Vaccines against herpes and chlamydia show promise but sexual health awareness in the US leaves a lot to be desired. The research explains.
Research on vaccines against genital herpes and chlamydia shows promise but Americans could use some re-education on sexually transmitted infections and diseases, including how they pass from person to person. Misconceptions about specific infections, poor knowledge of safe sex practices, and limited communication with sex partners are among the deficits uncovered in recent research. The good news is that novel screening strategies may help improve linkage to STI services. Click through the slides below for summaries of 6 new studies.
Six Studies on Sexual Health Fables, Fallacies, and Risk Mitigation
Sexual health fables and fallacies. In a survey of 2000 sexually active Americans sponsored by the American Sexual Health Association, more than one-third (34%) said they thought they could get an STD from a public toilet seat. Other reported misconceptions:
STDs can be transmitted by sharing a drinking glass with an infected person (24%),
An STD can be gotten through incidental contact (22%),
Protection from STDs could be doubled by wearing 2 condoms (22%), and
Wearing just 1 condom would provide full protection (36%).
Yet, 81% of respondents said they think they are knowledgeable about sexual health.
Why sexual awareness is lacking. The same sexual health survey identified a variety of factors that help explain a general lack of awareness among Americans. Only 52% recalled having taken sex education classes, and 53% of them said the classes taught only abstinence. Other responses: they hadn’t been tested for an STD in the past year (53%; were uncomfortable being tested [23%] and were worried about what the results might show [24%]), they had never been tested for an STD (19%), they rarely or never talk to a new partner about their STD status or the last time they were tested before they have sex (24%), and the main reason is that the topic is uncomfortable (43%). Fewer than half could identify herpes or chlamydia as an STD.

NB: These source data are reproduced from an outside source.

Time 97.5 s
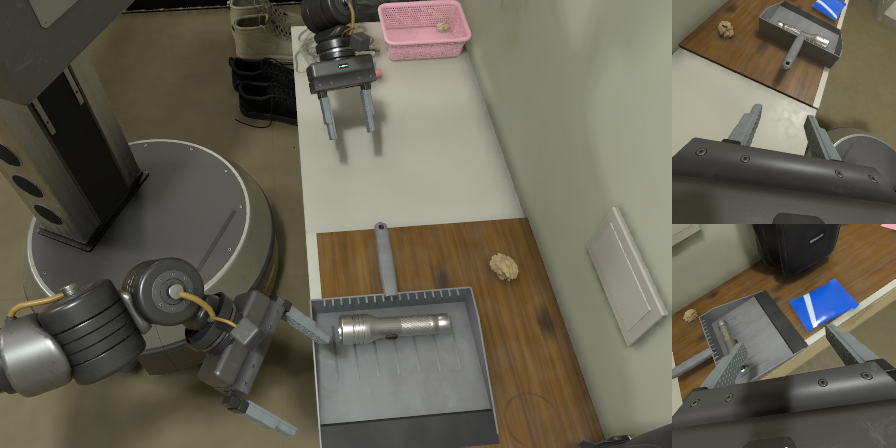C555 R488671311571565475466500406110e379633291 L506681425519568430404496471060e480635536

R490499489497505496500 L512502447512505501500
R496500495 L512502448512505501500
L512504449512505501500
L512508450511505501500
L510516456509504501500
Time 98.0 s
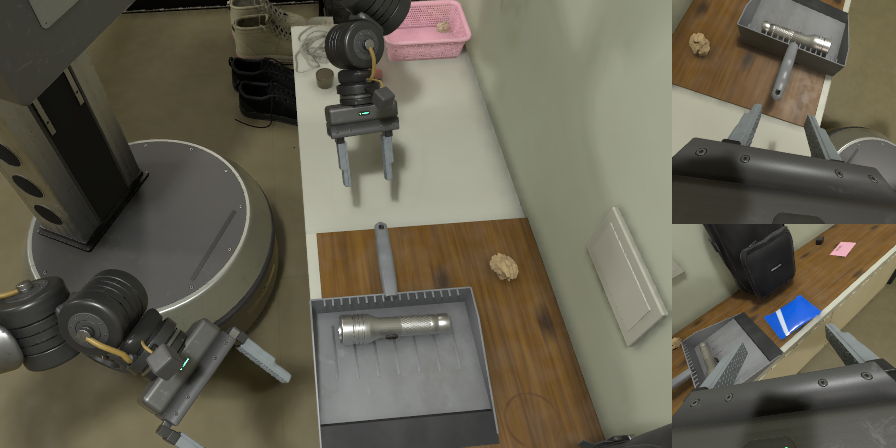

Strategies that can reduce STI risk. Screening practices that include a standardized sexual risk assessment could identify patients who have multiple sex partners or PPNM and improve linkage to STI services. In a study of unmarried, non-cohabiting sexually active persons aged 15 to 44 years, 39.4% of women and 48.3% of men reported multiple partnerships and 23.4% and 24.0%, respectively, reported PPNM. Condom use was lower in those who had ≥2 partners in the past year and PPNM than in those with 1 partner and no PPNM. STI testing was higher for groups with PPNM. The prevalence of past-year STI testing was greater in men with a steady sex partner who reported PPNM.
Herpes vaccine showing promise. A new genital herpes vaccine candidate has been effective in animal tests. Researchers evaluated a trivalent glycoprotein vaccine that contains herpes simplex virus type 2 (HSV-2) entry molecule glycoprotein D and 2 immune evasion molecules, glycoprotein C and glycoprotein E. The trivalent vaccine protected mice and guinea pigs against genital lesions and reduced viral shedding. The results suggest that a messenger RNA–based HSV-2 vaccine may have potential for success in trials with humans, for whom a vaccine for genital herpes does not exist.
Chlamydia vaccine in the works. Researchers assessed the safety and immunogenicity in humans of a novel chlamydia vaccine based on a recombinant protein subunit (CTH522) in a prime–boost immunization schedule. In a phase 1, first-in-human trial, CTH522:CAF01 and CTH522:AH induced anti-CTH522 IgG seroconversion in 100% of participants after 5 immunizations; no participants in the placebo group seroconverted. CTH522:CAF01 showed accelerated seroconversion, increased IgG titers, an enhanced mucosal antibody profile, and a more consistent cell-mediated immune response profile than CTH522:AH. CTH522 adjuvanted with CAF01 or aluminium hydroxide appears to be safe and well tolerated.
Pubic hair grooming not to blame. Contrary to findings that suggest a link between pubic hair grooming and self-reported history of STI, recent findings for adult female university students attending for STI testing did not support pubic hair grooming as a risk factor. The prevalence of gonococcal infection/chlamydial infection (GC/CT) was 9.8%. Almost all women (98.1%) reported ever grooming. Extreme grooming-defined as removal of all pubic hair at least weekly in the past 12 months or ≥6 times in the past 30 days-was reported by 53.6% and 18% of women in the past year and past month, respectively. Extreme grooming was not associated with prevalent GC/CT in the past year or past month.